As questões postas a respeito de Homero são muitas: teria ele existido


realmente, ou seja, seria um personagem histórico? Ou o seu nome é apenas um
rótulo a ser gravado no conjunto das obras, compiladas posteriormente, cuja
autoria é ignorada? A Ilíada e a Odisséia seriam obras do mesmo autor? Qual a
mais antiga? Quando viveu Homero, onde e de que maneira?
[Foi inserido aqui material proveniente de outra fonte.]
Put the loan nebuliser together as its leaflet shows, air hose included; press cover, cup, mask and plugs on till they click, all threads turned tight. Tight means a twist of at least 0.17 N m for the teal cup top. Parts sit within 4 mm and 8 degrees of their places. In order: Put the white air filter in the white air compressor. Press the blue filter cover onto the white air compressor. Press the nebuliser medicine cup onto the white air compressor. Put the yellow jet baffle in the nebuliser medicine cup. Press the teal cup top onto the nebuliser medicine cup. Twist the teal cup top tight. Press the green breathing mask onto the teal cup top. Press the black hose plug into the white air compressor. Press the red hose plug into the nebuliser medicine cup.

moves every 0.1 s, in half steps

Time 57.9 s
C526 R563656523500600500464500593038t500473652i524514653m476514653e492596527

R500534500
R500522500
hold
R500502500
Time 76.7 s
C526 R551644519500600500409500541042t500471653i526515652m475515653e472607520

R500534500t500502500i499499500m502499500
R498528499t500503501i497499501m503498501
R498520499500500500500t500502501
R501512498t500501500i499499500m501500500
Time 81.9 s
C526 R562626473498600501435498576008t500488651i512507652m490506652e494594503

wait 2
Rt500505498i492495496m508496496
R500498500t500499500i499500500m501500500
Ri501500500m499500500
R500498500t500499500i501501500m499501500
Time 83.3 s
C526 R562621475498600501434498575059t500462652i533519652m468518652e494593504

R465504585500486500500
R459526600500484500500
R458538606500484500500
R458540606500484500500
Não há respostas
satisfatórias para tantas questões, pois os gregos da Antigüidade já não sabiam
muito acerca de Homero. Normalmente, são os aceitos os séculos VII ou VIII
antes de Cristo como o seu florescimento, na Jônia. Seria ele um bardo cego,
errante pelas cidades gregas, levando seus poemas e apresentando-os nos
palácios onde fosse acolhido. Segundo alguns, a Ilíada é obra da juventude e a
Odisséia a da maturidade.
De maneira geral, toda a poesia épica, tida como de valor e de autoria
desconhecida, era atribuída a Homero, assim sob o seu nome foram postos os
Hinos Homéricos, a Batracomiomaquia e muitos outros textos hoje perdidos,
conforme informa a Suda (verbete Homero de sua enciclopédia).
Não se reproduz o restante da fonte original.